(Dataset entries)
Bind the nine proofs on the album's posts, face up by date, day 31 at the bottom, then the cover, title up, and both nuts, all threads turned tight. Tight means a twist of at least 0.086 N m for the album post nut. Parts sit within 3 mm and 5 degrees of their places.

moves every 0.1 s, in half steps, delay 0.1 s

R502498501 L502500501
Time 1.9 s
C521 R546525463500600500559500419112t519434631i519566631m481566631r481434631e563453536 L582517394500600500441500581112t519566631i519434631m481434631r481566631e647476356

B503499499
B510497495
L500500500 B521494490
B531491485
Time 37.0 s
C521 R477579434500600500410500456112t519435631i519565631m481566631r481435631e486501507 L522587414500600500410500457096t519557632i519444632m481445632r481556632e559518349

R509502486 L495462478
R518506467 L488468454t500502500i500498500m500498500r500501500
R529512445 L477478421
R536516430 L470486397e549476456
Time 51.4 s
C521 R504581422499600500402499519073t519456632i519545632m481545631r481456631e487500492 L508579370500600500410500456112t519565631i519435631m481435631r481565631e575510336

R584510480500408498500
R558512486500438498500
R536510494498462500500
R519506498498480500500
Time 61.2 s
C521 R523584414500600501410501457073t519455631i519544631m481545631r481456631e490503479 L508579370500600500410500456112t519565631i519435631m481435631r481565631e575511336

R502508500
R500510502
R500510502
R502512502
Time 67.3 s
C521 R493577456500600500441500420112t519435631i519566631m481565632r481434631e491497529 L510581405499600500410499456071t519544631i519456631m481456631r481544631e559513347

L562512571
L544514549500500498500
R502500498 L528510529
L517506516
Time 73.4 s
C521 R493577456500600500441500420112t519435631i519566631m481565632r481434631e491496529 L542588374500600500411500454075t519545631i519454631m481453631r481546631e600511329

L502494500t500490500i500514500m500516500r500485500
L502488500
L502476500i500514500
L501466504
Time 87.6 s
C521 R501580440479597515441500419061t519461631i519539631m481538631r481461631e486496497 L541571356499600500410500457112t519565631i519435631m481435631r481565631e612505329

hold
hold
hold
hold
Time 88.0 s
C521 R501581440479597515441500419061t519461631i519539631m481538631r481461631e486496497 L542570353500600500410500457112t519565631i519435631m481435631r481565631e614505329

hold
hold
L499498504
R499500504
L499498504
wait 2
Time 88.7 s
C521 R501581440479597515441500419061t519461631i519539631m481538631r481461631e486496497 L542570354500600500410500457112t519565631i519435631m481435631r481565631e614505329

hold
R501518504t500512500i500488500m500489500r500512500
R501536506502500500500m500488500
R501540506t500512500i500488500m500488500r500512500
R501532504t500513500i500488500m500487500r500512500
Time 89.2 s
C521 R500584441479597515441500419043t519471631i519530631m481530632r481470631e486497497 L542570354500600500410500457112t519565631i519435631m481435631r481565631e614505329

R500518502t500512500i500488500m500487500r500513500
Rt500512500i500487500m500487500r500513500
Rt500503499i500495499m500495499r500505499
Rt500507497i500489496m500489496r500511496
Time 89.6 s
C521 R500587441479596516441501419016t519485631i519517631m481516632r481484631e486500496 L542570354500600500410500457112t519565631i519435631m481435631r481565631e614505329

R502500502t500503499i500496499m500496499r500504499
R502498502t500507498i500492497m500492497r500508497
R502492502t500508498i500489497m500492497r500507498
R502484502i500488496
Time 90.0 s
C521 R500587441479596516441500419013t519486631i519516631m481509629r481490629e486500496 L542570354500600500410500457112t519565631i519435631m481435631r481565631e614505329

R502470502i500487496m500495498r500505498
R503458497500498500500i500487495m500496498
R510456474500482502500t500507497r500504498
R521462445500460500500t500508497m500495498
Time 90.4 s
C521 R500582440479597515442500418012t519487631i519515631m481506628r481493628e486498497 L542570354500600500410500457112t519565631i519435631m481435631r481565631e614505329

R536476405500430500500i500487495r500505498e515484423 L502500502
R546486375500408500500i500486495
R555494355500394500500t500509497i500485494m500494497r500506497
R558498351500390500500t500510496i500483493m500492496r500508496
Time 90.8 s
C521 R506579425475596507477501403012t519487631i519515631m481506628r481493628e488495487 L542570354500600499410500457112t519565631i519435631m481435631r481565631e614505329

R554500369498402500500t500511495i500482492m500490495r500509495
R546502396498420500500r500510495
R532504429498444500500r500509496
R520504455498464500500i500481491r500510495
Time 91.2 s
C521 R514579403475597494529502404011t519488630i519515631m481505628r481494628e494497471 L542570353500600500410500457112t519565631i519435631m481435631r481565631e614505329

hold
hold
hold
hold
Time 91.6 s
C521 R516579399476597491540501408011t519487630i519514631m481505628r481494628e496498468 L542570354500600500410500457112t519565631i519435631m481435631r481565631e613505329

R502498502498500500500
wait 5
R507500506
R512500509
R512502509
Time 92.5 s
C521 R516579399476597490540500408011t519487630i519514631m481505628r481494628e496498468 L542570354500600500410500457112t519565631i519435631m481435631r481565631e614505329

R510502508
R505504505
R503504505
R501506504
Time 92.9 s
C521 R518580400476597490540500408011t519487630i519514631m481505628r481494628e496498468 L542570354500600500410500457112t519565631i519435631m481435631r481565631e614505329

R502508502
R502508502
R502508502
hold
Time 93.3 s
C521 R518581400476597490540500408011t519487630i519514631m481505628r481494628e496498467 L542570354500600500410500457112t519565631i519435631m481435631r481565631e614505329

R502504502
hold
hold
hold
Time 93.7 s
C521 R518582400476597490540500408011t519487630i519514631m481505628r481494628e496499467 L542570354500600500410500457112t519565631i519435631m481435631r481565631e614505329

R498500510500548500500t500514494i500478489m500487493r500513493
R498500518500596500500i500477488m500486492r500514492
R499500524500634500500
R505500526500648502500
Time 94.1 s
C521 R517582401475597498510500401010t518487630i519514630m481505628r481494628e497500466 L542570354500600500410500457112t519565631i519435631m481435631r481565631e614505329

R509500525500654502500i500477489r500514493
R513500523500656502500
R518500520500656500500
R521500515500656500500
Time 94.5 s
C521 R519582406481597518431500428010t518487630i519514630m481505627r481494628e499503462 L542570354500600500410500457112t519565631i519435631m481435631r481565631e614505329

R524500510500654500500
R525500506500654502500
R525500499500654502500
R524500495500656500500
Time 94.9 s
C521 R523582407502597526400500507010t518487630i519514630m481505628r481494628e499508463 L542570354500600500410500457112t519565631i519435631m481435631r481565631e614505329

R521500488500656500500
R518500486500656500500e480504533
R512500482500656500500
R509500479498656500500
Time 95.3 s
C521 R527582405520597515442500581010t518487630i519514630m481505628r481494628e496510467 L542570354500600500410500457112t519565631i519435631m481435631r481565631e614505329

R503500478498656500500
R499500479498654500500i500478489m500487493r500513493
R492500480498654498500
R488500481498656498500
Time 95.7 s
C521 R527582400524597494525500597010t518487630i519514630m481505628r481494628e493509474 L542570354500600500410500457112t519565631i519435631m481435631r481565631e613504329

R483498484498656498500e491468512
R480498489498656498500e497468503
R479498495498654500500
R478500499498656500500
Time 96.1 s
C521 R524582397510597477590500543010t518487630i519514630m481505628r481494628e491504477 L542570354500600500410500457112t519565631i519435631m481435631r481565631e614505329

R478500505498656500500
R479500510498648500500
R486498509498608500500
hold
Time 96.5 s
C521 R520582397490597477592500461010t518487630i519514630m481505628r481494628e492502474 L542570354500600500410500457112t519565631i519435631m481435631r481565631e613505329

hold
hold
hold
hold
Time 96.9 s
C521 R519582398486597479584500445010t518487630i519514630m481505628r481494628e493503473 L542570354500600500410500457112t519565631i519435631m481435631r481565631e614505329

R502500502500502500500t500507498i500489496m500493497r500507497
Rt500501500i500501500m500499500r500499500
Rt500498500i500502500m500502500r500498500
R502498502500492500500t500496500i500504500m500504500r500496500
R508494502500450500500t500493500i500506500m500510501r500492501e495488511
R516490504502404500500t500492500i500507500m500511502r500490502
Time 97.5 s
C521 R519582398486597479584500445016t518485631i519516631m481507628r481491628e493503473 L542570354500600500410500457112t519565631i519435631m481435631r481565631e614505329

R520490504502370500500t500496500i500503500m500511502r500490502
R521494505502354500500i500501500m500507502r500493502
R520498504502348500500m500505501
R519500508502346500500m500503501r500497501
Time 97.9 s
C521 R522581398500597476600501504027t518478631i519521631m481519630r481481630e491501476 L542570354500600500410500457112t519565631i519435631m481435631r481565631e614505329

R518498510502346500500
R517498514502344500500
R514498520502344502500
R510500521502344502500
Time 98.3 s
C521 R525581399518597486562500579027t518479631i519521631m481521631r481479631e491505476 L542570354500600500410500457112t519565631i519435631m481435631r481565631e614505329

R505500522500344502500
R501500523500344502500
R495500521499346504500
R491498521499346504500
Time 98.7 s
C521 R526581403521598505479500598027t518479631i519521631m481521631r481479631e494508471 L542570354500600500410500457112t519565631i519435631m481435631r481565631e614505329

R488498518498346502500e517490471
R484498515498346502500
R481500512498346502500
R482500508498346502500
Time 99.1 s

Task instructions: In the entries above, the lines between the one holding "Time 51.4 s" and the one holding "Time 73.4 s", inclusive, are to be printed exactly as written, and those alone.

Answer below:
Time 51.4 s
C521 R504581422499600500402499519073t519456632i519545632m481545631r481456631e487500492 L508579370500600500410500456112t519565631i519435631m481435631r481565631e575510336

R584510480500408498500
R558512486500438498500
R536510494498462500500
R519506498498480500500
Time 61.2 s
C521 R523584414500600501410501457073t519455631i519544631m481545631r481456631e490503479 L508579370500600500410500456112t519565631i519435631m481435631r481565631e575511336

R502508500
R500510502
R500510502
R502512502
Time 67.3 s
C521 R493577456500600500441500420112t519435631i519566631m481565632r481434631e491497529 L510581405499600500410499456071t519544631i519456631m481456631r481544631e559513347

L562512571
L544514549500500498500
R502500498 L528510529
L517506516
Time 73.4 s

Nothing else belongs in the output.